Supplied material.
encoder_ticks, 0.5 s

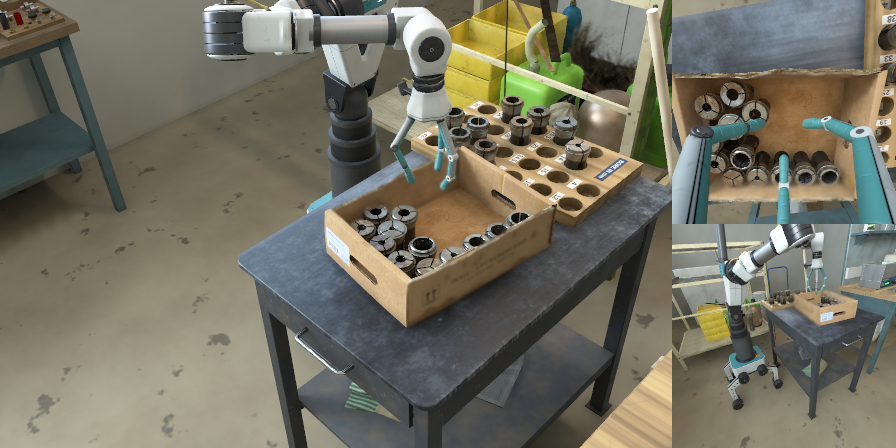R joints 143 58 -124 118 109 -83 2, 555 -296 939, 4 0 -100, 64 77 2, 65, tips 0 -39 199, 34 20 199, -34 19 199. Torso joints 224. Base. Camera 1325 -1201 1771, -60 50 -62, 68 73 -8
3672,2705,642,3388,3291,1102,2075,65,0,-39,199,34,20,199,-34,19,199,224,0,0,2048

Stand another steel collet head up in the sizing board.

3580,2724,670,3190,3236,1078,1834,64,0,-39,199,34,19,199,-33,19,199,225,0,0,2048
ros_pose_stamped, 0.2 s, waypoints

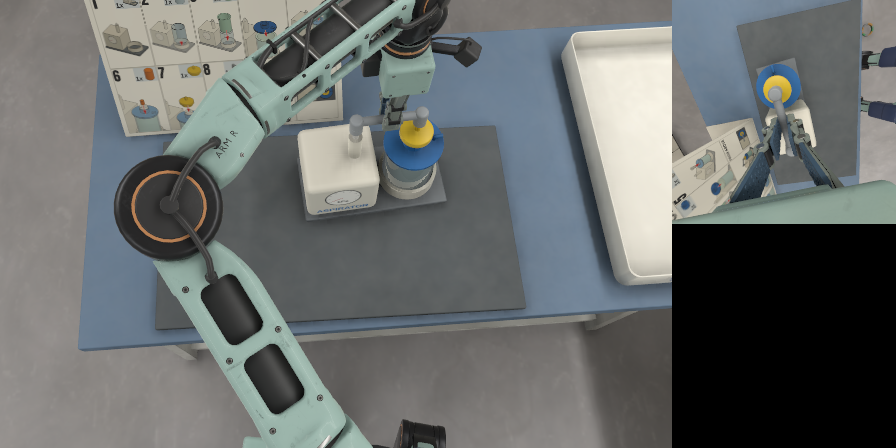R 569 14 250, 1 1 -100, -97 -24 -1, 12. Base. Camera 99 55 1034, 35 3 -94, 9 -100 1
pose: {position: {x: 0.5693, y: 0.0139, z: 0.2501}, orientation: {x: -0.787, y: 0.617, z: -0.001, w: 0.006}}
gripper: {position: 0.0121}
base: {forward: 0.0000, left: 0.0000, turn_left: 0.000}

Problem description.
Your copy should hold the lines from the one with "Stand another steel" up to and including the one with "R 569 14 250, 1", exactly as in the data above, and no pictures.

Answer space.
Stand another steel collet head up in the sizing board.

3580,2724,670,3190,3236,1078,1834,64,0,-39,199,34,19,199,-33,19,199,225,0,0,2048
ros_pose_stamped, 0.2 s, waypoints

R 569 14 250, 1 1 -100, -97 -24 -1, 12. Base. Camera 99 55 1034, 35 3 -94, 9 -100 1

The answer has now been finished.